Klarman appears in only 2 memos with 4 total mentions — a smaller footprint than his stature in the investment community might suggest. The likely reason: his work is concentrated in public equities and special situations, while Marks' is concentrated in credit. The philosophical overlap is enormous; the operational overlap is limited.
Key Stories
Margin of Safety — The Book — Klarman's Margin of Safety is one of very few investment books Marks recommends unconditionally alongside Graham's The Intelligent Investor. Its central message is simple: the only reliable source of investment safety is buying at a significant discount to conservative estimates of intrinsic value. All other apparent sources of safety — diversification without value discipline, stop-losses, or macro positioning — are illusory. Marks describes this message as the most important single lesson in investing.
The Patience Discipline — Klarman is known for holding substantial cash — sometimes 30-40% of Baupost's assets — when he cannot find investments that meet his margin-of-safety criteria.
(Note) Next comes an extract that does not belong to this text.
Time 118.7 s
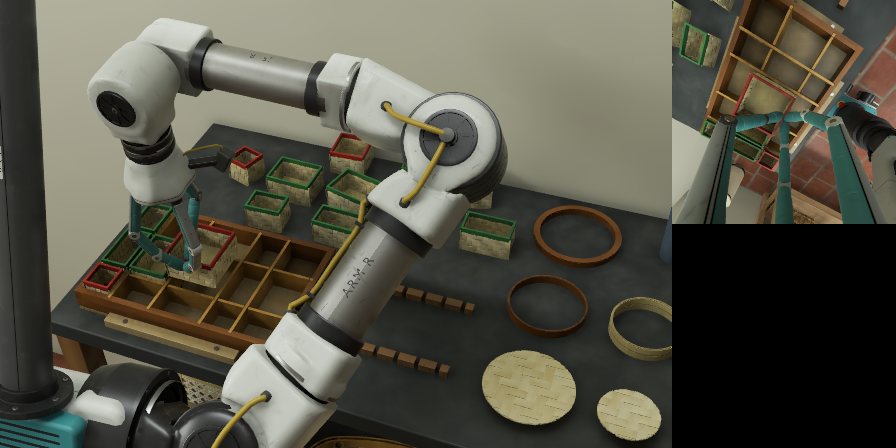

This discipline — saying 'there is nothing worth buying today' — is extraordinarily rare in institutional investing, where managers are typically evaluated on their relative performance versus a benchmark and face career risk from holding cash while the market rises. Marks cites Klarman's patience as evidence that genuine value discipline, in practice, means regularly concluding that prices are too high.
Reputation as the Market Proxy — In value investing circles, Klarman's view on the attractiveness of the current opportunity set is considered a useful signal. When Klarman is fully invested, the universe of value opportunities is likely large. When he holds large cash balances, the universe is likely small. Marks occasionally references Klarman's positioning as one data point in assessing market valuation.
Impact on Marks' Work
The Margin of Safety Validation: Klarman's 40-year Baupost record is independent evidence — in a different market (public equities and special situations) using a different implementation (more diversified, more equity-focused) — that the Graham margin-of-safety framework generates durable superior returns.
Patience as a Strategy: Klarman's demonstrated willingness to hold very large cash positions — accepting guaranteed underperformance versus an invested benchmark in any given year — in exchange for the option to deploy at genuinely attractive prices is one of the most disciplined expressions of value investing in practice.
Key Passages From Marks' Memos
"Seth Klarman has sustained a genuinely value-driven process for 40 years in public markets. His record, combined with Graham's framework and Buffett's example, makes a strong case that the margin of safety principle is durable across markets, asset classes, and time periods."
— The Most Important Thing (2007)
"Margin of Safety — the book — says the only reliable safety is buying cheap. Everything else is theater. That is the correct statement of the investment problem. Everything else in the field is elaboration."